Attenuation bias causes neural networks to underpredict extreme values when inputs carry measurement errors, a problem particularly acute in astronomy where $\lambda_\beta = 1/(1 + (\sigma_x/\sigma_{\rm range})^2)$. LatentNN generalizes the errors-in-variables approach by introducing latent inputs $x_{\rm latent}$ and jointly optimizing them with network parameters $\boldsymbol{\theta}$ under a joint Gaussian likelihood, extending Deming regression to nonlinear function approximation. Across one-dimensional and multivariate synthetic tests, and in a stellar-spectra application, LatentNN consistently reduces attenuation bias (achieving $\lambda_y \approx 1$ for $\text{SNR}_x \gtrsim 2$ in many settings) while maintaining generalization, with performance depending on the number and structure of informative features. The method frames attenuation bias within a hierarchical Bayesian perspective (MAP of latent inputs), offers generalizations to heteroscedastic and non-Gaussian noise, and provides practical implications for spectroscopic surveys by yielding more accurate stellar parameters and abundances in low-SNR data; code is publicly available at the LatentNN repository.

Abstract

Attenuation bias -- the systematic underestimation of regression coefficients due to measurement errors in input variables -- affects astronomical data-driven models. For linear regression, this problem was solved by treating the true input values as latent variables to be estimated alongside model parameters. In this paper, we show that neural networks suffer from the same attenuation bias and that the latent variable solution generalizes directly to neural networks. We introduce LatentNN, a method that jointly optimizes network parameters and latent input values by maximizing the joint likelihood of observing both inputs and outputs.
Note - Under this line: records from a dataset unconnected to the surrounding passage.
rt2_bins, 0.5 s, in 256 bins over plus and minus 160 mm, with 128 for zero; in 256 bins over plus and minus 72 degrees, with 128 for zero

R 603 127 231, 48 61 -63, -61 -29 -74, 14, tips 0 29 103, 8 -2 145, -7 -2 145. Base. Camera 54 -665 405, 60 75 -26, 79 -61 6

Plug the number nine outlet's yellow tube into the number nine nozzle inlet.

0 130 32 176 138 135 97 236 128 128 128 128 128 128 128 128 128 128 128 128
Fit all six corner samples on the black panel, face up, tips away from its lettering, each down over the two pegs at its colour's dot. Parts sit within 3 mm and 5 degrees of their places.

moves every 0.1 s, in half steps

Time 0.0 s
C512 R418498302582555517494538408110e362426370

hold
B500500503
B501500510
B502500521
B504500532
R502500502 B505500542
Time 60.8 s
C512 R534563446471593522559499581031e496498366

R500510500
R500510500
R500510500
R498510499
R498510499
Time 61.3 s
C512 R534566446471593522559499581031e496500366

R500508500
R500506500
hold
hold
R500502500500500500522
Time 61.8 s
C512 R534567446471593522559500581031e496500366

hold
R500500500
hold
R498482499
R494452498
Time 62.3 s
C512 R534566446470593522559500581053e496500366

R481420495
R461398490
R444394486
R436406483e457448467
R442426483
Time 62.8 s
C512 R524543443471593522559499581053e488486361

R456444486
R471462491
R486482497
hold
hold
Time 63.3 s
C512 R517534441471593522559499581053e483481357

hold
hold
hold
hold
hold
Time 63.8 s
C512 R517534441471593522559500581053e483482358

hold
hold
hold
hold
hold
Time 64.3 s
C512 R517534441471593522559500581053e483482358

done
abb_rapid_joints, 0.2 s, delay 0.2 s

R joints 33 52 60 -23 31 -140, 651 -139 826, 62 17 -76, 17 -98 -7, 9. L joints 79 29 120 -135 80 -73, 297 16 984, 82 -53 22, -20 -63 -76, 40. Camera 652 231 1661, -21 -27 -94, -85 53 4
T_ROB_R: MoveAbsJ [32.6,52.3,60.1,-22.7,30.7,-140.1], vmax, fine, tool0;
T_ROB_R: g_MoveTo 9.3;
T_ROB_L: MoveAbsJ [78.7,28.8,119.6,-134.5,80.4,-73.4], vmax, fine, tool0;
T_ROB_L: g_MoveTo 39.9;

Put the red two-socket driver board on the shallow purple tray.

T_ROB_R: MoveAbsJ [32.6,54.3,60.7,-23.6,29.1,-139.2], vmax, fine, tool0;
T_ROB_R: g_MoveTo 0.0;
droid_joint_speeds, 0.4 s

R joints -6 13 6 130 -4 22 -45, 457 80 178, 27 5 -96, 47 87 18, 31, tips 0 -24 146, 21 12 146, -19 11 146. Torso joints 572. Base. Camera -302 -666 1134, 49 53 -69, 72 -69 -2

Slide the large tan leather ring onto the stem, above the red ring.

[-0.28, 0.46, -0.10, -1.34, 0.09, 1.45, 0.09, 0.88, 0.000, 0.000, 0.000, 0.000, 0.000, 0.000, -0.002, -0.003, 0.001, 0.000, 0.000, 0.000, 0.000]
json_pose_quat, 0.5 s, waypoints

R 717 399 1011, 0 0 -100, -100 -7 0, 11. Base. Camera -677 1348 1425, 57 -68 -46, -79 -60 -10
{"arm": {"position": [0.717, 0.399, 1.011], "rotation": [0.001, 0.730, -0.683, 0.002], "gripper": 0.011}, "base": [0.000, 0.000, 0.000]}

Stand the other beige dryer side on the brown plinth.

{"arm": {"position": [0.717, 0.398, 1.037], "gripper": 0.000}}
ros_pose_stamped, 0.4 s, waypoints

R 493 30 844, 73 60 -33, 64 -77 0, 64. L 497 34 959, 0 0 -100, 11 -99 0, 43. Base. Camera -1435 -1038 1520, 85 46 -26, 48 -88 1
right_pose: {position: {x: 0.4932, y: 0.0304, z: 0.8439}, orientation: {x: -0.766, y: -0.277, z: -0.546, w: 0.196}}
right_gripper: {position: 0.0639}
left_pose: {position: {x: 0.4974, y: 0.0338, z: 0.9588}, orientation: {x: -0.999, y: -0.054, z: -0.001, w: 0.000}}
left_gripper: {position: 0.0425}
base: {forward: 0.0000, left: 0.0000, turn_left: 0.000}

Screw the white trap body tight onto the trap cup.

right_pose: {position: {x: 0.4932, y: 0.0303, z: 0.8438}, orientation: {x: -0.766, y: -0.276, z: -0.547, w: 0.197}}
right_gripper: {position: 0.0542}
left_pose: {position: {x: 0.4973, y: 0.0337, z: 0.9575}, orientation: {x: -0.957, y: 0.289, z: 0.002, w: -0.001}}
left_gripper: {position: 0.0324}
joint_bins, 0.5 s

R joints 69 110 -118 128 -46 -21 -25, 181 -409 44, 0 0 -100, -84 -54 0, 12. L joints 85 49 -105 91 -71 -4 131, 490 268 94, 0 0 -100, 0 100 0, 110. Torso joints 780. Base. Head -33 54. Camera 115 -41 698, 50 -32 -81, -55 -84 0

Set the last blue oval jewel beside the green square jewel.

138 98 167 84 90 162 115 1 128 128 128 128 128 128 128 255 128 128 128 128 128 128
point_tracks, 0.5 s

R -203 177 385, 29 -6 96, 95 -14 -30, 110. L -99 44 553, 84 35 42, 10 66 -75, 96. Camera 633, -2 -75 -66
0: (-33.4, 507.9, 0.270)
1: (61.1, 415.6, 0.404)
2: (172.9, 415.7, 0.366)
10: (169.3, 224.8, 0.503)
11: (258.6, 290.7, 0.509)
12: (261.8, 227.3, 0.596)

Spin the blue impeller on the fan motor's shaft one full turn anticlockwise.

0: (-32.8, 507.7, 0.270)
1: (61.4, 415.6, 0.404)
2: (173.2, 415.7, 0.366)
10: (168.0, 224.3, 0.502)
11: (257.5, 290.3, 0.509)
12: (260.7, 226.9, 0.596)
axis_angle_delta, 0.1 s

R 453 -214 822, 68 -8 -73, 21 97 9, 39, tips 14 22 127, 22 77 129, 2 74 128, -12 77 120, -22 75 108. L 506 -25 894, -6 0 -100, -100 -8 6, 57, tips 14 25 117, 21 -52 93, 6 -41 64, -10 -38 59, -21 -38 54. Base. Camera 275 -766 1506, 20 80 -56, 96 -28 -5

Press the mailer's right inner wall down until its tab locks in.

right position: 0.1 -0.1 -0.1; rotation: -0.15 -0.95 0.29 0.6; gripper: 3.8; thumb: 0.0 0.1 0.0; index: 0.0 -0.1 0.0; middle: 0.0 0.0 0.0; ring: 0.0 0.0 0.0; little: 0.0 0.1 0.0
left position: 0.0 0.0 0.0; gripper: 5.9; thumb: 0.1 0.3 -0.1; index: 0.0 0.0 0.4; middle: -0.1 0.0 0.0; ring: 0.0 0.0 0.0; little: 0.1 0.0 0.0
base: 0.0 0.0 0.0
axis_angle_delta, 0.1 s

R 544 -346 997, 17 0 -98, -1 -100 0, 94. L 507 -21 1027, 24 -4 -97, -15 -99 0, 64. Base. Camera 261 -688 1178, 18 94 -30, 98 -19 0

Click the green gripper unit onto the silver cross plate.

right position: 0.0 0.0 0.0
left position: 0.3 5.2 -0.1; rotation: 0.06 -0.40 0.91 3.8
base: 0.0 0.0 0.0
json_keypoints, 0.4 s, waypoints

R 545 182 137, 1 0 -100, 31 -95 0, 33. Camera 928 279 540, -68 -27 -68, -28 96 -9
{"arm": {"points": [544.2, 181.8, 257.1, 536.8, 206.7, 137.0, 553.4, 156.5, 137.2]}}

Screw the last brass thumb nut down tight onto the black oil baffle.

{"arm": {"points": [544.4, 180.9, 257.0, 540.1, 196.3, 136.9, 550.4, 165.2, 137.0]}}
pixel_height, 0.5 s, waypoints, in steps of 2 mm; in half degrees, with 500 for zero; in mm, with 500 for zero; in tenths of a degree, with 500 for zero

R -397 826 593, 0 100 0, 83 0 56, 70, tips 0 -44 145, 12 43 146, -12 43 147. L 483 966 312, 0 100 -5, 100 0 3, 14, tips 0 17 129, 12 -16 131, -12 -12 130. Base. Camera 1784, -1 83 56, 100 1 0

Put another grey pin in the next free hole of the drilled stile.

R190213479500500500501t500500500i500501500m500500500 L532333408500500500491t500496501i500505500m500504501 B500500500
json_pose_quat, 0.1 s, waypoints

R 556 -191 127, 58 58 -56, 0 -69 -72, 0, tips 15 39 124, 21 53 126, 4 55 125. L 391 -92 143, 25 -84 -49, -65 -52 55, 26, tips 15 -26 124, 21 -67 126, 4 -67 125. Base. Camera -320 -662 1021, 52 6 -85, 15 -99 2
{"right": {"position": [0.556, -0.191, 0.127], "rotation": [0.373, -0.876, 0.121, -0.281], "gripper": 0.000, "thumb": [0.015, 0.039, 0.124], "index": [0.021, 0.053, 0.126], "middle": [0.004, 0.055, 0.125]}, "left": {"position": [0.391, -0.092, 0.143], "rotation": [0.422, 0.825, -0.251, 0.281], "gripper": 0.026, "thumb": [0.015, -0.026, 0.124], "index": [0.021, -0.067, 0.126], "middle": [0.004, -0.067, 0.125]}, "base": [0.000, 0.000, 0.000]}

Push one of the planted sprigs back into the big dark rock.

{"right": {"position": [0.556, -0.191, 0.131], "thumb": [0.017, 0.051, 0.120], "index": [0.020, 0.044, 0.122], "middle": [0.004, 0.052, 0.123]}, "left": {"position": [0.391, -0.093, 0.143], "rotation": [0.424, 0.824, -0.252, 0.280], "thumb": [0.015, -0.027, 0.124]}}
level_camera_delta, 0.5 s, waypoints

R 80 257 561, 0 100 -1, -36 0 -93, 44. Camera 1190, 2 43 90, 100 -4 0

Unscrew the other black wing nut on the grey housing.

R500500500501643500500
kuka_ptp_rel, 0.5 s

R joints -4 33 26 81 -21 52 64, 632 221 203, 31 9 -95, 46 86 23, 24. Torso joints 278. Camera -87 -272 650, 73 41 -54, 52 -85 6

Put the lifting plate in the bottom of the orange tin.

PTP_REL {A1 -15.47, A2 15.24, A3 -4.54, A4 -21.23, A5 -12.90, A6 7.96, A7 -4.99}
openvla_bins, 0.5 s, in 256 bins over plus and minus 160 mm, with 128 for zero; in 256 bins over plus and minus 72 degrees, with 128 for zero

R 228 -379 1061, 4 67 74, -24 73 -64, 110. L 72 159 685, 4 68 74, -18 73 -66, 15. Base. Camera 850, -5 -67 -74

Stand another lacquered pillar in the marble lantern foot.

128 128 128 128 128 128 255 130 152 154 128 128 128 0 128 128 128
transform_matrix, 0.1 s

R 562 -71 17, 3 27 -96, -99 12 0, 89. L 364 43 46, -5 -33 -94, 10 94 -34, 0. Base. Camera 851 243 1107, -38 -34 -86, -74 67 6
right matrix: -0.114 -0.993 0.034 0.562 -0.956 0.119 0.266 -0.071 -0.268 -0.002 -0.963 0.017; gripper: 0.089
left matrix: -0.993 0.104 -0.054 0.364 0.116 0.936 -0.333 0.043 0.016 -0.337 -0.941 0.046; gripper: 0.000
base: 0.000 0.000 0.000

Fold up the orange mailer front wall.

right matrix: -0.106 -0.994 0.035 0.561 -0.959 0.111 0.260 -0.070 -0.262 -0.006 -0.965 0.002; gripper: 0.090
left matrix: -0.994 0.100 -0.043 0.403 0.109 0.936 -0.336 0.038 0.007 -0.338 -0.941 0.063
We demonstrate the correction on one-dimensional regression, multivariate inputs with correlated features, and stellar spectroscopy applications. LatentNN reduces attenuation bias across a range of signal-to-noise ratios where standard neural networks show large bias. This provides a framework for improved neural network inference in the low signal-to-noise regime characteristic of astronomical data. This bias correction is most effective when measurement errors are less than roughly half the intrinsic data range; in the regime of very low signal-to-noise and few informative features. Code is available at https://github.com/tingyuansen/LatentNN.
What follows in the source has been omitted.